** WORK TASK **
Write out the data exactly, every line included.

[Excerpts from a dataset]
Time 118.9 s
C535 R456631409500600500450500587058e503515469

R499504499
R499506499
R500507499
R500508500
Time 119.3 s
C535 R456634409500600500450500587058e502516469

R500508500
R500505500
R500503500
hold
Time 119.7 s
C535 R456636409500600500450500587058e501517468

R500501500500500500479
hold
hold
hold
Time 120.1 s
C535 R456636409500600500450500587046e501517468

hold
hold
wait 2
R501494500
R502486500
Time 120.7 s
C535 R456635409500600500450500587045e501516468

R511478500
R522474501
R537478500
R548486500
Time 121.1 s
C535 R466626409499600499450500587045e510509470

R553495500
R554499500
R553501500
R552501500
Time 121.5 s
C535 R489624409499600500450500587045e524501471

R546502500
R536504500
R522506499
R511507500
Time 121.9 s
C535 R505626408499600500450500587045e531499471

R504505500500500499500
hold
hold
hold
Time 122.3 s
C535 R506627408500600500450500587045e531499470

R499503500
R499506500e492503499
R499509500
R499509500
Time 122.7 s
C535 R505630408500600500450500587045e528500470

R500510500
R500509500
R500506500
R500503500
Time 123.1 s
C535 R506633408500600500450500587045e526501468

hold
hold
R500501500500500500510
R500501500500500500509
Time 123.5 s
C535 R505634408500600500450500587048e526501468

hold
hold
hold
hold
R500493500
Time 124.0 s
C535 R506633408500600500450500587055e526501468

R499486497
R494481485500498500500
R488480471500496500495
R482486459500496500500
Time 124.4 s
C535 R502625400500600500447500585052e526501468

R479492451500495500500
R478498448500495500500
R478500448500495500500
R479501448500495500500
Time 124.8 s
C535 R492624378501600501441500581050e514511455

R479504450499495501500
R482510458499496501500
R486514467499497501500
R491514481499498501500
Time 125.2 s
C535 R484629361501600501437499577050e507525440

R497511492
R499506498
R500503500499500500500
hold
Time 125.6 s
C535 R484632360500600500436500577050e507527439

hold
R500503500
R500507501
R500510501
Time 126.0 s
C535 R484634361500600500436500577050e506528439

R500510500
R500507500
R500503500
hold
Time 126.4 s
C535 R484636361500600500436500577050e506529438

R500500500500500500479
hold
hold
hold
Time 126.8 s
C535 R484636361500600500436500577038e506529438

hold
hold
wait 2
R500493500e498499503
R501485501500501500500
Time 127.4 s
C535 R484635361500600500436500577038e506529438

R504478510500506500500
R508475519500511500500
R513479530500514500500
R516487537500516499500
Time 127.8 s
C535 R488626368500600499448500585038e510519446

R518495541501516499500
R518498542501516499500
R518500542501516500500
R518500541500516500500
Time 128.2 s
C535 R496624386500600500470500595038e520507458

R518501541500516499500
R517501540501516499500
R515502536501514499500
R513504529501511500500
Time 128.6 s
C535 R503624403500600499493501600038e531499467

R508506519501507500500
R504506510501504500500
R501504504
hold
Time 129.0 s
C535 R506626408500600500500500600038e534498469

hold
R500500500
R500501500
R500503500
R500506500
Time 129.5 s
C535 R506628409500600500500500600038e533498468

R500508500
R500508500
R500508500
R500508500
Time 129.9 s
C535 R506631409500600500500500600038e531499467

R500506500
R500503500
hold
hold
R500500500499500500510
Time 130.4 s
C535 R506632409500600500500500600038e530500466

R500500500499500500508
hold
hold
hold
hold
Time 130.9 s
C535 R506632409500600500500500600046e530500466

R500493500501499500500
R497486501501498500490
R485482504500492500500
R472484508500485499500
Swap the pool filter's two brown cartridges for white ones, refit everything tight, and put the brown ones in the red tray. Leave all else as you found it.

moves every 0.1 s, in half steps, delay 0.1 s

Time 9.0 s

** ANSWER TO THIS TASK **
Time 118.9 s
C535 R456631409500600500450500587058e503515469

R499504499
R499506499
R500507499
R500508500
Time 119.3 s
C535 R456634409500600500450500587058e502516469

R500508500
R500505500
R500503500
hold
Time 119.7 s
C535 R456636409500600500450500587058e501517468

R500501500500500500479
hold
hold
hold
Time 120.1 s
C535 R456636409500600500450500587046e501517468

hold
hold
wait 2
R501494500
R502486500
Time 120.7 s
C535 R456635409500600500450500587045e501516468

R511478500
R522474501
R537478500
R548486500
Time 121.1 s
C535 R466626409499600499450500587045e510509470

R553495500
R554499500
R553501500
R552501500
Time 121.5 s
C535 R489624409499600500450500587045e524501471

R546502500
R536504500
R522506499
R511507500
Time 121.9 s
C535 R505626408499600500450500587045e531499471

R504505500500500499500
hold
hold
hold
Time 122.3 s
C535 R506627408500600500450500587045e531499470

R499503500
R499506500e492503499
R499509500
R499509500
Time 122.7 s
C535 R505630408500600500450500587045e528500470

R500510500
R500509500
R500506500
R500503500
Time 123.1 s
C535 R506633408500600500450500587045e526501468

hold
hold
R500501500500500500510
R500501500500500500509
Time 123.5 s
C535 R505634408500600500450500587048e526501468

hold
hold
hold
hold
R500493500
Time 124.0 s
C535 R506633408500600500450500587055e526501468

R499486497
R494481485500498500500
R488480471500496500495
R482486459500496500500
Time 124.4 s
C535 R502625400500600500447500585052e526501468

R479492451500495500500
R478498448500495500500
R478500448500495500500
R479501448500495500500
Time 124.8 s
C535 R492624378501600501441500581050e514511455

R479504450499495501500
R482510458499496501500
R486514467499497501500
R491514481499498501500
Time 125.2 s
C535 R484629361501600501437499577050e507525440

R497511492
R499506498
R500503500499500500500
hold
Time 125.6 s
C535 R484632360500600500436500577050e507527439

hold
R500503500
R500507501
R500510501
Time 126.0 s
C535 R484634361500600500436500577050e506528439

R500510500
R500507500
R500503500
hold
Time 126.4 s
C535 R484636361500600500436500577050e506529438

R500500500500500500479
hold
hold
hold
Time 126.8 s
C535 R484636361500600500436500577038e506529438

hold
hold
wait 2
R500493500e498499503
R501485501500501500500
Time 127.4 s
C535 R484635361500600500436500577038e506529438

R504478510500506500500
R508475519500511500500
R513479530500514500500
R516487537500516499500
Time 127.8 s
C535 R488626368500600499448500585038e510519446

R518495541501516499500
R518498542501516499500
R518500542501516500500
R518500541500516500500
Time 128.2 s
C535 R496624386500600500470500595038e520507458

R518501541500516499500
R517501540501516499500
R515502536501514499500
R513504529501511500500
Time 128.6 s
C535 R503624403500600499493501600038e531499467

R508506519501507500500
R504506510501504500500
R501504504
hold
Time 129.0 s
C535 R506626408500600500500500600038e534498469

hold
R500500500
R500501500
R500503500
R500506500
Time 129.5 s
C535 R506628409500600500500500600038e533498468

R500508500
R500508500
R500508500
R500508500
Time 129.9 s
C535 R506631409500600500500500600038e531499467

R500506500
R500503500
hold
hold
R500500500499500500510
Time 130.4 s
C535 R506632409500600500500500600038e530500466

R500500500499500500508
hold
hold
hold
hold
Time 130.9 s
C535 R506632409500600500500500600046e530500466

R500493500501499500500
R497486501501498500490
R485482504500492500500
R472484508500485499500
Swap the pool filter's two brown cartridges for white ones, refit everything tight, and put the brown ones in the red tray. Leave all else as you found it.

moves every 0.1 s, in half steps, delay 0.1 s

Time 9.0 s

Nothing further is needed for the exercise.